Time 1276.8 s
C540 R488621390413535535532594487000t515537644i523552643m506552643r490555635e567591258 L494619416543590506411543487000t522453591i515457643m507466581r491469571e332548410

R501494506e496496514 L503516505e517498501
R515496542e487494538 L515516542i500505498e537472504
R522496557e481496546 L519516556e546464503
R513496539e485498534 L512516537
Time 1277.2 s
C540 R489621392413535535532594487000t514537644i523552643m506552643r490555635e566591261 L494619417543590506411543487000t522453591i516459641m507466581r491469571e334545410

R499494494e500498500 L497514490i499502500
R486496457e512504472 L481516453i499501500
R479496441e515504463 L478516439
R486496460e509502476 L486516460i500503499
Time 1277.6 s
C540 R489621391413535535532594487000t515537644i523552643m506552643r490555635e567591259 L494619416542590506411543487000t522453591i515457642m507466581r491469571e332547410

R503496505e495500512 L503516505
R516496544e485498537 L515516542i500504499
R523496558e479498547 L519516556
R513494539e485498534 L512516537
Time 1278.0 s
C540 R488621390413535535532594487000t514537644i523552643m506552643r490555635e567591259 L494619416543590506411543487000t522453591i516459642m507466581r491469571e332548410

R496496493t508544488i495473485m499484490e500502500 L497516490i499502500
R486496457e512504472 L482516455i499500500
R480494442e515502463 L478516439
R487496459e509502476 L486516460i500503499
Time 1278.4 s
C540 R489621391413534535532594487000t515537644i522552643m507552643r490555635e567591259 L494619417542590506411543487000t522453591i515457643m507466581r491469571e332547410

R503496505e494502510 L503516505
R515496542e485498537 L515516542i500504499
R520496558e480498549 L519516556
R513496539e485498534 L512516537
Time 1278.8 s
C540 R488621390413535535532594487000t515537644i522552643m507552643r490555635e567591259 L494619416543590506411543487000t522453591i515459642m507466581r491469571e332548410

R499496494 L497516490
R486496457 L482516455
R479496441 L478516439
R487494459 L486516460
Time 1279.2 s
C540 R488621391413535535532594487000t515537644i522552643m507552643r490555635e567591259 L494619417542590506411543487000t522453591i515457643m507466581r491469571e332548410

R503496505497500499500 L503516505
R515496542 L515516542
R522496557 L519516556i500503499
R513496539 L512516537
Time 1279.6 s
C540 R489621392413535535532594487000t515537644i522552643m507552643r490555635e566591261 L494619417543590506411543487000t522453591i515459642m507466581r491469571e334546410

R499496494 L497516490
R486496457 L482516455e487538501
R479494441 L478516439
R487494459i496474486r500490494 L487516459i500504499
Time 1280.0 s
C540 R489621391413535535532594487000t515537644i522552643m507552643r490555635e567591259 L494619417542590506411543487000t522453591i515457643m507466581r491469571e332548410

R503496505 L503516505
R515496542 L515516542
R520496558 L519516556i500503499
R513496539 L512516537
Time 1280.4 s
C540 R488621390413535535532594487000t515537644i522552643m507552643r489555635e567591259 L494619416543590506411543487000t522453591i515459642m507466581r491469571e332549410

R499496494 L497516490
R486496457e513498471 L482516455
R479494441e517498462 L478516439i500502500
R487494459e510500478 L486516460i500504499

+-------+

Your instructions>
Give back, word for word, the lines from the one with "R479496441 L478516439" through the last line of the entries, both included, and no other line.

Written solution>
R479496441 L478516439
R487494459 L486516460
Time 1279.2 s
C540 R488621391413535535532594487000t515537644i522552643m507552643r490555635e567591259 L494619417542590506411543487000t522453591i515457643m507466581r491469571e332548410

R503496505497500499500 L503516505
R515496542 L515516542
R522496557 L519516556i500503499
R513496539 L512516537
Time 1279.6 s
C540 R489621392413535535532594487000t515537644i522552643m507552643r490555635e566591261 L494619417543590506411543487000t522453591i515459642m507466581r491469571e334546410

R499496494 L497516490
R486496457 L482516455e487538501
R479494441 L478516439
R487494459i496474486r500490494 L487516459i500504499
Time 1280.0 s
C540 R489621391413535535532594487000t515537644i522552643m507552643r490555635e567591259 L494619417542590506411543487000t522453591i515457643m507466581r491469571e332548410

R503496505 L503516505
R515496542 L515516542
R520496558 L519516556i500503499
R513496539 L512516537
Time 1280.4 s
C540 R488621390413535535532594487000t515537644i522552643m507552643r489555635e567591259 L494619416543590506411543487000t522453591i515459642m507466581r491469571e332549410

R499496494 L497516490
R486496457e513498471 L482516455
R479494441e517498462 L478516439i500502500
R487494459e510500478 L486516460i500504499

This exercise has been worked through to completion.